Minute Repeater Chimes During Funeral, Correctly Reports Time as 'Time to Go'
The complication activated during a moment of silence, striking the current time with cathedral gongs that reverberated through the entire chapel.

A minute repeater complication activated unexpectedly during a funeral service on Wednesday, striking the current time — 2:00 p.m. — with two resonant gongs that echoed through the chapel during what was supposed to be a moment of silent reflection.
The watch, an A. Lange & Sohne Zeitwerk Minute Repeater worn by attendee and collector Hugh Davenport, activated when Davenport folded his hands in his lap, inadvertently depressing the slide on the case band.
'BONG. BONG,' the watch announced into the silence, with the clarity and projection that Lange's cathedral gong system is specifically engineered to achieve.
'The acoustics in the chapel were exceptional,' Davenport said afterward, visibly distressed. 'The repeater has never sounded better.

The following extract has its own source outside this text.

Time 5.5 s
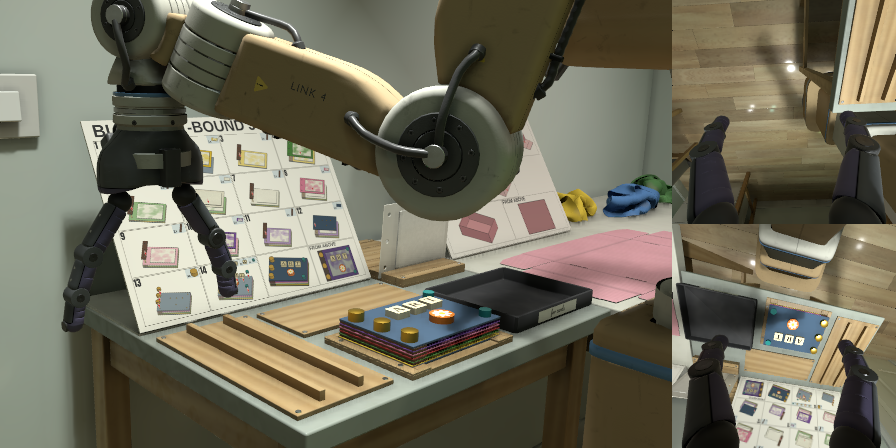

The reverb was extraordinary. I have never been more horrified by the quality of German watchmaking.'
The deceased's widow, sitting three rows ahead, turned to locate the source of the chiming. Several attendees reportedly mistook the sound for a church bell. The officiant paused his remarks, glanced at the ceiling, and continued.
'Two o'clock,' whispered a fellow collector sitting beside Davenport, who had correctly identified the striking sequence. 'Beautifully struck. Absolutely the wrong moment.'
Davenport has since had the slide mechanism stiffened by his watchmaker to require 'deliberate, aggressive actuation' rather than incidental contact. He has also purchased a Casio F-91W for future funerals.
'The Casio has an hourly chime function that I have disabled,' Davenport noted. 'Unlike the Lange, it does not cost $450,000 and does not project sound like a concert instrument. These are advantages I had not previously considered.'
The deceased, family members confirmed, 'would have found it hilarious.' He was himself a watch collector.